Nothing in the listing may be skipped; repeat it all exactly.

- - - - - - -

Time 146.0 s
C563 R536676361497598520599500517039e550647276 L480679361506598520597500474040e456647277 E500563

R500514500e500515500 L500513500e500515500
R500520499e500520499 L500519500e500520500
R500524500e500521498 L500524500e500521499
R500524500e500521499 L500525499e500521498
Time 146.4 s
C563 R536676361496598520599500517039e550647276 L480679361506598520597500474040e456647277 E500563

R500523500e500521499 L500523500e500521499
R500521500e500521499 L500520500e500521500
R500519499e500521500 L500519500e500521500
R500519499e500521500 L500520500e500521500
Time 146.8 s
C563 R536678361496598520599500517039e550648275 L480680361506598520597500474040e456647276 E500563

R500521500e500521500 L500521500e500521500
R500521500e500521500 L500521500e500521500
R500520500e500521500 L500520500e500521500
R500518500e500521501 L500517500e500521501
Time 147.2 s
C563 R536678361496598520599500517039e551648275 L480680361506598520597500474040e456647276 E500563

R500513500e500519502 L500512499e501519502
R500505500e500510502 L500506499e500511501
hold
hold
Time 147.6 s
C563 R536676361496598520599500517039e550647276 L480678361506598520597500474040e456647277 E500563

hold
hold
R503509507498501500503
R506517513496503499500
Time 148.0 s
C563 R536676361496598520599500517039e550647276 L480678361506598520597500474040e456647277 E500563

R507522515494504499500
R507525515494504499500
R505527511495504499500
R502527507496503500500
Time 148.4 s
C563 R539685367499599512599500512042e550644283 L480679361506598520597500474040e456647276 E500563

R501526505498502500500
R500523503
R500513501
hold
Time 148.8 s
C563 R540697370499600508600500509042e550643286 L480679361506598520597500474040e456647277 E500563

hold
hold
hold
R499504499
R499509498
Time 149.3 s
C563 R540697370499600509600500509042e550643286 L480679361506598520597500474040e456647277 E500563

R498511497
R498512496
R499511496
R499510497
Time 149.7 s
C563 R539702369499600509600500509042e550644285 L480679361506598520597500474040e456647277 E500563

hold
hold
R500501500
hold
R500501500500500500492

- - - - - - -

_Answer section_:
Time 146.0 s
C563 R536676361497598520599500517039e550647276 L480679361506598520597500474040e456647277 E500563

R500514500e500515500 L500513500e500515500
R500520499e500520499 L500519500e500520500
R500524500e500521498 L500524500e500521499
R500524500e500521499 L500525499e500521498
Time 146.4 s
C563 R536676361496598520599500517039e550647276 L480679361506598520597500474040e456647277 E500563

R500523500e500521499 L500523500e500521499
R500521500e500521499 L500520500e500521500
R500519499e500521500 L500519500e500521500
R500519499e500521500 L500520500e500521500
Time 146.8 s
C563 R536678361496598520599500517039e550648275 L480680361506598520597500474040e456647276 E500563

R500521500e500521500 L500521500e500521500
R500521500e500521500 L500521500e500521500
R500520500e500521500 L500520500e500521500
R500518500e500521501 L500517500e500521501
Time 147.2 s
C563 R536678361496598520599500517039e551648275 L480680361506598520597500474040e456647276 E500563

R500513500e500519502 L500512499e501519502
R500505500e500510502 L500506499e500511501
hold
hold
Time 147.6 s
C563 R536676361496598520599500517039e550647276 L480678361506598520597500474040e456647277 E500563

hold
hold
R503509507498501500503
R506517513496503499500
Time 148.0 s
C563 R536676361496598520599500517039e550647276 L480678361506598520597500474040e456647277 E500563

R507522515494504499500
R507525515494504499500
R505527511495504499500
R502527507496503500500
Time 148.4 s
C563 R539685367499599512599500512042e550644283 L480679361506598520597500474040e456647276 E500563

R501526505498502500500
R500523503
R500513501
hold
Time 148.8 s
C563 R540697370499600508600500509042e550643286 L480679361506598520597500474040e456647277 E500563

hold
hold
hold
R499504499
R499509498
Time 149.3 s
C563 R540697370499600509600500509042e550643286 L480679361506598520597500474040e456647277 E500563

R498511497
R498512496
R499511496
R499510497
Time 149.7 s
C563 R539702369499600509600500509042e550644285 L480679361506598520597500474040e456647277 E500563

hold
hold
R500501500
hold
R500501500500500500492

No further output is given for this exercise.